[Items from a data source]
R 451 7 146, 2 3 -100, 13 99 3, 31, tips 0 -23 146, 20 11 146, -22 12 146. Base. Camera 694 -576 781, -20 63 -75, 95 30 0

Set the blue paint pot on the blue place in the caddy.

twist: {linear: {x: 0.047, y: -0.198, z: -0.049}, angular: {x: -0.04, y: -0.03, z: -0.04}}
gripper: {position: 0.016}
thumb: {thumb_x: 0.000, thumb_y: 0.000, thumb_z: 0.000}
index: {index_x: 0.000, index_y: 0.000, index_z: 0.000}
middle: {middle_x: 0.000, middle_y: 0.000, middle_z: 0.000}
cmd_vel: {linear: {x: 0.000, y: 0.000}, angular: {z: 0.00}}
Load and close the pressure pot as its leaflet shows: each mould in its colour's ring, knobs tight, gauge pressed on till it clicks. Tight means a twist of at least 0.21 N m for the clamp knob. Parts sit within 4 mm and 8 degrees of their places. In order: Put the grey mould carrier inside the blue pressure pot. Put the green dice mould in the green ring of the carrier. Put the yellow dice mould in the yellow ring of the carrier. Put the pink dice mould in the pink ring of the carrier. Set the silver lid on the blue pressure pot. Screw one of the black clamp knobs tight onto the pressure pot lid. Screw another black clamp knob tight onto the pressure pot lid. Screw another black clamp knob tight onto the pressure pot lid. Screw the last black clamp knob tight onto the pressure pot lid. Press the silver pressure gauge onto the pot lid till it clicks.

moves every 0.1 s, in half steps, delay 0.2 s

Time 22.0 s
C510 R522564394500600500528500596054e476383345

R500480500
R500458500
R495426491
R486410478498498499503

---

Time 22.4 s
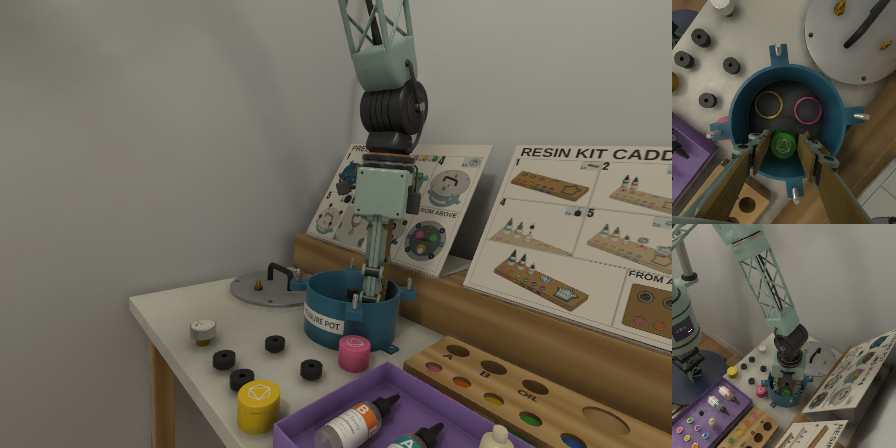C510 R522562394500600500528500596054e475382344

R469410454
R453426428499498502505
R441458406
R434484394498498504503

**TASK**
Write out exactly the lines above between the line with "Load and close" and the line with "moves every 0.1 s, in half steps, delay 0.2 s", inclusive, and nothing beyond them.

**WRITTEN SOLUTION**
Load and close the pressure pot as its leaflet shows: each mould in its colour's ring, knobs tight, gauge pressed on till it clicks. Tight means a twist of at least 0.21 N m for the clamp knob. Parts sit within 4 mm and 8 degrees of their places. In order: Put the grey mould carrier inside the blue pressure pot. Put the green dice mould in the green ring of the carrier. Put the yellow dice mould in the yellow ring of the carrier. Put the pink dice mould in the pink ring of the carrier. Set the silver lid on the blue pressure pot. Screw one of the black clamp knobs tight onto the pressure pot lid. Screw another black clamp knob tight onto the pressure pot lid. Screw another black clamp knob tight onto the pressure pot lid. Screw the last black clamp knob tight onto the pressure pot lid. Press the silver pressure gauge onto the pot lid till it clicks.

moves every 0.1 s, in half steps, delay 0.2 s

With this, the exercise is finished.